Perovskite solar cell testing in underwater environments shows surprising efficiency results

Researchers in Italy have tested how perovskite solar cells could perform underwater and have found that, at very shallow depths, they may even achieve a higher power conversion efficiencies compared to reference devices operating under out-of-water conditions.

A research team in Italy has tested the performance of semitransparent wide-bandgap perovskite solar cells in underwater (UW) environments and has found that, at a 0.5–1 cm depth, the devices achieve a higher power conversion efficiency thanks to the refraction index of water.

“The novelty of our work lies in a completely in-house process encompassing perovskite solar cell fabrication, encapsulation testing via lead-leakage tests and the actual submersion of perovskite solar cells in water,” the research's corresponding author, Jessica Barrichello, told pv magazine. “Perovskites are traditionally considered unsuitable for humid environments, and for the increasingly human-occupied underwater realm, which is seeing the development of activities such as wine aging and plant cultivation.”

In the paper “Beneath the Surface: Investigating Perovskite Solar Cells Under Water,” published in Energy & Environmental Materials, the researchers explained that UW environments would require photo-absorbers with a wide bandgap of 2–2.3 eV, such as those used in perovskite PV devices, while most commercially available silicon absorbers have a narrow bandgap of 1.11 eV. They also stressed, however, that perovskites are subject to fast degradation of the bulk film when hit by moisture.

To solve this issue, the academics used a “robust” encapsulation procedure to build a solar cell based on an absorber made with a perovskite material known as FaPbBr₃, which has an energy bandgap of 2.3 eV.

The scientists built the 1 cm² cell with a substrate made of fluorine-doped tin oxide (FTO), an electron transport layer (ETL) relying on tin oxide (SnO2), the FaPbBr₃ absorber, a hole transport layer (HTL) based on poly(triarylamine) (PTAA), and an indium tin oxide (ITO) top electrode. The latter was intended to enable the harvest of light reflected from the surrounding water.

The cell was encapsulated with adhesive polyisobutylene (PIB) material, which is commonly used for perovskite solar cells and is an industrially compatible solution that does not require solvents in a strain-free lamination process. “The PIB encapsulant increases the transmittance value from 600 to 800 nm without affecting the blue-green region (400–600 nm) where wide-bandgap perovskites can effectively absorb the light,” the researchers emphasized.
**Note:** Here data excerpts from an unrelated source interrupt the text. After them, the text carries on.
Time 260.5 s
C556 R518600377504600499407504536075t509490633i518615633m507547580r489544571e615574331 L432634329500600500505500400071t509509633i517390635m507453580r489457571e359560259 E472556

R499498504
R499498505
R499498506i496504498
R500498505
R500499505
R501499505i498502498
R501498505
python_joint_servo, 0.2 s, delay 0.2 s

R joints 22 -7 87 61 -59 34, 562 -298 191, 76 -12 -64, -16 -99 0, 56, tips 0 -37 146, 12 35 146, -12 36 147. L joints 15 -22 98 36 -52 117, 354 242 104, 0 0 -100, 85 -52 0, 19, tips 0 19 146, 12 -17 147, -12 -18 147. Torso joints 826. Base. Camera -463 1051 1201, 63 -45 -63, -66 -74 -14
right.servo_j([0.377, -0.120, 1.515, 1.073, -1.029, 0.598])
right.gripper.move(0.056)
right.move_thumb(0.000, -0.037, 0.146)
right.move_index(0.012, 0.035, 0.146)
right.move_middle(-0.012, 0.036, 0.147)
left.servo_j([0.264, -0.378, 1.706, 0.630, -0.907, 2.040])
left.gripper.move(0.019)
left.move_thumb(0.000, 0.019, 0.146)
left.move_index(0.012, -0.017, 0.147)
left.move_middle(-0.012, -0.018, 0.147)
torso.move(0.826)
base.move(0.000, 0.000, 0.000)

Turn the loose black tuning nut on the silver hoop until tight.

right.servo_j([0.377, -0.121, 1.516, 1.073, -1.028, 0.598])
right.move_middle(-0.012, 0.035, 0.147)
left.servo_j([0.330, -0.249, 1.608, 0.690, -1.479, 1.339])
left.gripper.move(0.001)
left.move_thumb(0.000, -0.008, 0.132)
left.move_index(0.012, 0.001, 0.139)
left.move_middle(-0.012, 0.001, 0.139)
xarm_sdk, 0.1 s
Under standard illumination conditions, the solar cells achieved an efficiency of around 6.79%.

The team tested the performance of the devices immersing them in a water tank, the first time for 24 h and the second time for 120 h. The cells were placed at three depths: 0.5 cm below the water surface, 3 cm below, and 6 cm below. At 0.5 cm, the devices showed an increase in efficiency of up to 8% compared to the initial out-of-water conditions, which the scientists attributed to higher short-circuit current values.

“The increase in the current, and consequently of the efficiency is related to anti-reflective coating effect of water on top of the solar cell,” they further explained, noting that lower temperature in water may have contributed to the cell's improved performance. “However, a more pronounced decrease is observed with the increasing water depth.”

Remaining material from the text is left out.